So I added this to my customise.yaml:

sensor.dining_h_t_humidity:
  state_class: ""
sensor.dining_h_t_temperature:
  state_class: ""

Then I restarted…no repairs or errors…it seemed to do nothing. :frowning:

Seriously you post in a Feature Request, For Retention Periods By Entity And This is mend for the Native SQLite DB
And for some reasons you have both MariaDB AND InfluxDB

Please open a separate Topic for your “Issues”

Beside you might be better of just using “Include” as i mentioned !, as you Basically says

However you should still not post your Custom Integration " Issues " in a FR for Native Components

1 Like

True. My bad.
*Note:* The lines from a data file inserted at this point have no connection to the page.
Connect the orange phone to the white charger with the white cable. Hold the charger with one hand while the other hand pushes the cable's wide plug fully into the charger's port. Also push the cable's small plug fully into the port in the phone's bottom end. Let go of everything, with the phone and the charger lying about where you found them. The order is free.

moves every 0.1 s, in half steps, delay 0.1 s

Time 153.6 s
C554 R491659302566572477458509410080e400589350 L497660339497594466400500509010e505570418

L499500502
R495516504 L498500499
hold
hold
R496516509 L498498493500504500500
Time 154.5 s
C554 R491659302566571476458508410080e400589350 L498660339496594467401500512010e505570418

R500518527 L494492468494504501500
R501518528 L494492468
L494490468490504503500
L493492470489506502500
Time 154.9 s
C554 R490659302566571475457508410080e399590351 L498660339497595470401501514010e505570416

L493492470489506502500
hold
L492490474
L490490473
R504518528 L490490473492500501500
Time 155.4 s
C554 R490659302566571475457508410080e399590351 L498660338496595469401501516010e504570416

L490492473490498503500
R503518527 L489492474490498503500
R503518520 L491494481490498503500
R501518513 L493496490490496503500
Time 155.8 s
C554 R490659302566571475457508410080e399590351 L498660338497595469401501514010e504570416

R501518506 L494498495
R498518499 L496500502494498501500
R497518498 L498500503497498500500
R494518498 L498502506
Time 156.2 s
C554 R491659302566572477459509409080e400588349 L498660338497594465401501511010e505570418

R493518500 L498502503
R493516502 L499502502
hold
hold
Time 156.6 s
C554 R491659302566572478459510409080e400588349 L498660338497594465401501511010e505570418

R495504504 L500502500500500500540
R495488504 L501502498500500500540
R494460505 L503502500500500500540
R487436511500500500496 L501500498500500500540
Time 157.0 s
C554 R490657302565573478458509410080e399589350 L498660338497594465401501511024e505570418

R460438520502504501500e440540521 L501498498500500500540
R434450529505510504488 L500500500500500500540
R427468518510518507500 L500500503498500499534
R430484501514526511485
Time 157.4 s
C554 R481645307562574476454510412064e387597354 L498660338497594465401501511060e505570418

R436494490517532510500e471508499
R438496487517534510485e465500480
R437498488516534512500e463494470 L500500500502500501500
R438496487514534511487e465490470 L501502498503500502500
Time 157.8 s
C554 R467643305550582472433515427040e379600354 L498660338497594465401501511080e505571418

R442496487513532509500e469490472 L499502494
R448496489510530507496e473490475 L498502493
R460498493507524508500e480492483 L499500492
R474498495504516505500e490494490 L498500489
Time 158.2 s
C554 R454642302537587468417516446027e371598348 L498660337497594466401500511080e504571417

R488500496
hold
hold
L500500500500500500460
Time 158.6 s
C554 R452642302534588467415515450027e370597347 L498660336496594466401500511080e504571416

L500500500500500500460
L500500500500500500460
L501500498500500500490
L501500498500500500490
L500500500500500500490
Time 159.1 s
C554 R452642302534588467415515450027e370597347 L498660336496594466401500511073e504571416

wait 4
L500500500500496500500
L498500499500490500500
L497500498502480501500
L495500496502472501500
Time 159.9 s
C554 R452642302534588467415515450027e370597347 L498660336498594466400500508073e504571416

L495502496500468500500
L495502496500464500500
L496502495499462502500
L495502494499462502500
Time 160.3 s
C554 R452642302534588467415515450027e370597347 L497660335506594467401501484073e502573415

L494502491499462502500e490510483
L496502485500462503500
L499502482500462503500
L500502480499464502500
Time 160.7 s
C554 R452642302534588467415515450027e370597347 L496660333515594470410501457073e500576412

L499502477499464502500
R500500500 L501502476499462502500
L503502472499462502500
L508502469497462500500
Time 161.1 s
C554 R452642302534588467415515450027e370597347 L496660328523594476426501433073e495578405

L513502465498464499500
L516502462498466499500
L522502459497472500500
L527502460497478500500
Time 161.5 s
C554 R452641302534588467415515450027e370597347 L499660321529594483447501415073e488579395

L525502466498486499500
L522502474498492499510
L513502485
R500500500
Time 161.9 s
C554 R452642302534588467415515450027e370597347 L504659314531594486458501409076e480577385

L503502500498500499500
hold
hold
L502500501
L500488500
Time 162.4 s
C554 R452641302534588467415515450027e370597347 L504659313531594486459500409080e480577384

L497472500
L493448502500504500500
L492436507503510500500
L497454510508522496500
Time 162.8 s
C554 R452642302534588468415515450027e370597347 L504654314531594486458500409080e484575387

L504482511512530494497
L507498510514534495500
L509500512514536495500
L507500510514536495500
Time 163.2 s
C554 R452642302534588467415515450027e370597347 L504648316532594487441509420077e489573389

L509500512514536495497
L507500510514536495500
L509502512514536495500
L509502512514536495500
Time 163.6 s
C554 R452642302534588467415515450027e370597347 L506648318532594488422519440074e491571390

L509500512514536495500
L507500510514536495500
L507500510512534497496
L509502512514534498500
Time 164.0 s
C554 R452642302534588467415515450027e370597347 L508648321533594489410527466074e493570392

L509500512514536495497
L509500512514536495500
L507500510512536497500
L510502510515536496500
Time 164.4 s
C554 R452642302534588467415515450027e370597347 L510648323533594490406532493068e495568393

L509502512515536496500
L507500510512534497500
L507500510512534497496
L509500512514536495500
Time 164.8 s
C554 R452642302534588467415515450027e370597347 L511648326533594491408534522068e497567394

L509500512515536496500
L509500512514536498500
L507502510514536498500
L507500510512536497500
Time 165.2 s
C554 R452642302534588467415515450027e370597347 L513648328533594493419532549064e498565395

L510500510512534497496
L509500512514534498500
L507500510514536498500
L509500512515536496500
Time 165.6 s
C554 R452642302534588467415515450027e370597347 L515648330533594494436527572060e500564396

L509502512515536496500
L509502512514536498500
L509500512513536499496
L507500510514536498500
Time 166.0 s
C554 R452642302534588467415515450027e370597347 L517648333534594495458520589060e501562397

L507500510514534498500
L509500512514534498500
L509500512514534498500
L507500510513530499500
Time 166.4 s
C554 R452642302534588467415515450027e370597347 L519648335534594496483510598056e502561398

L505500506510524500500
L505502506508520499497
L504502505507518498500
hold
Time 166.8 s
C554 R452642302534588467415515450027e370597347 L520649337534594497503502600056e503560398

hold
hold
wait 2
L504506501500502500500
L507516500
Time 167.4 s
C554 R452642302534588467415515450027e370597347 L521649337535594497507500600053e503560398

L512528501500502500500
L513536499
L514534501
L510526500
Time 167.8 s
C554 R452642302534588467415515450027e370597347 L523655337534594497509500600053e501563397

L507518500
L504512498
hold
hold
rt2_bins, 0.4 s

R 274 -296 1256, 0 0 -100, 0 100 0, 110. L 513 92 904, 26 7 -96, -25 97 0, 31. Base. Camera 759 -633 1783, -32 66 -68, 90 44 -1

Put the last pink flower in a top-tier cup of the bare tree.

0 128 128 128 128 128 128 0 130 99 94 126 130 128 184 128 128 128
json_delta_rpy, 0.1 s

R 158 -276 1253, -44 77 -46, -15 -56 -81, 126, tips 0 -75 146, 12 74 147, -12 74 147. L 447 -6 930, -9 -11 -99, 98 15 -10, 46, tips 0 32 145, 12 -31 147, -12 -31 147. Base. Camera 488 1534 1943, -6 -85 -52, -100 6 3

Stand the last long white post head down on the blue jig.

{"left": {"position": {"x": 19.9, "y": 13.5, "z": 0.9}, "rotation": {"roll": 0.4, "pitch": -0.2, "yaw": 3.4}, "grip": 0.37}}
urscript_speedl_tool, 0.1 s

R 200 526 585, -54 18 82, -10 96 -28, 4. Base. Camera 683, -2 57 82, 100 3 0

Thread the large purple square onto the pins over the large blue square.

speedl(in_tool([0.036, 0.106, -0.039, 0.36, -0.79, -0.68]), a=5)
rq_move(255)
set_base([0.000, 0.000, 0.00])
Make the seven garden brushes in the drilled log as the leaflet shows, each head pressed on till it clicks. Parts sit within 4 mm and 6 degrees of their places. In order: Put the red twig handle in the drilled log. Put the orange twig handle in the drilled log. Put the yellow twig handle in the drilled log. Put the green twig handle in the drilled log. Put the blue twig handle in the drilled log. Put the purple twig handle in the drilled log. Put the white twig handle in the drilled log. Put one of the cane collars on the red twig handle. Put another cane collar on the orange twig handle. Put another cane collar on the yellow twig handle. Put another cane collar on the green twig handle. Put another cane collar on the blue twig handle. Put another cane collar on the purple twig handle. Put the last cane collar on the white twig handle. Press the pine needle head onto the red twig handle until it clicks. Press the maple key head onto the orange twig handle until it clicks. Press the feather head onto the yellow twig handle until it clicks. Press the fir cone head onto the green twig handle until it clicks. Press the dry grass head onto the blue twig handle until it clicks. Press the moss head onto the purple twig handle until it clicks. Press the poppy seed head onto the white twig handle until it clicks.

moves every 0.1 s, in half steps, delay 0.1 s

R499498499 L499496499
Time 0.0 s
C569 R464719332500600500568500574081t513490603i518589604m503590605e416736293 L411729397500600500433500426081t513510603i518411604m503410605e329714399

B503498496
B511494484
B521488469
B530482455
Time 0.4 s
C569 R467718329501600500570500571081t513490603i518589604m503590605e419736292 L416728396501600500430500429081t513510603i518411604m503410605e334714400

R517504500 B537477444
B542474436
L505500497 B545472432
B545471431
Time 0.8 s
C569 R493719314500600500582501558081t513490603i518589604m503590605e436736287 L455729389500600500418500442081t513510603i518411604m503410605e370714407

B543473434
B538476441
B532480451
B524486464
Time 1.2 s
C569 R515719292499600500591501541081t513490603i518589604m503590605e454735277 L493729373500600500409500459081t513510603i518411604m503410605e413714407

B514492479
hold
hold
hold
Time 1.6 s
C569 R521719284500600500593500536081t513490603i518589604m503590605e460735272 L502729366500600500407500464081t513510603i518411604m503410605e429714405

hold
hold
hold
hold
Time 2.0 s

Forgot this was a FR… :frowning:

1 Like

I have half a mind to ditch some integrations and then re-add them but I don’t know if that would clear the data…

Removing entities does not delete entity history/statistics data (unless you do it manually)

This seems like a useful feature. There are many sensors that I want to retain for longer periods, like battery status, leak status, temperature, humidity.

I would also suggest the ability to toggle this at the device level, or even integration level. I have 1370 entities currently, and it would be a lot of work enabling them one by one. But of course this depends on the UI - if it allows filters & multiple selection, then it may not be as much of a problem.

Good point. If the UI could group, filter and/or sort them it would make things easier. Of course none of that can happen until the underlying database structure changes to support retention periods per entity.

In the mean time, a lot of people have found it’s easier to use include rather than exclude in their configuration for Recorder. If I knew then what I know now, I might have gone that route when setting up HA. Admittedly it’s still a very blunt instrument, and something like this FR would still be extremely helpful.

A very useful use-case for this functionality is for device_tracker/person entities: it will be possible to see a track on a map for some particular period in the past. Of course if period is defined by some “start” & “end” data, not by “hours_to_show”. Some custom map cards (like this great card) already have this method to define a period implemented.

3 Likes

I’d love to have retention period by entity, and also the ability to downsample it after that.

1 Like

Moreover, it would be great to be able to configure include, exclude and retention periods using labels.
For example, defining a label “label for excluded entities”, associate this label to every entities you want to exclude and just configure in the recorder configuration:

recorder:
  exclude:
    label: 'label for excluded entities'

4 Likes

WTH - Option in recorder yaml config to specify different keep_days by domain/entity

1 Like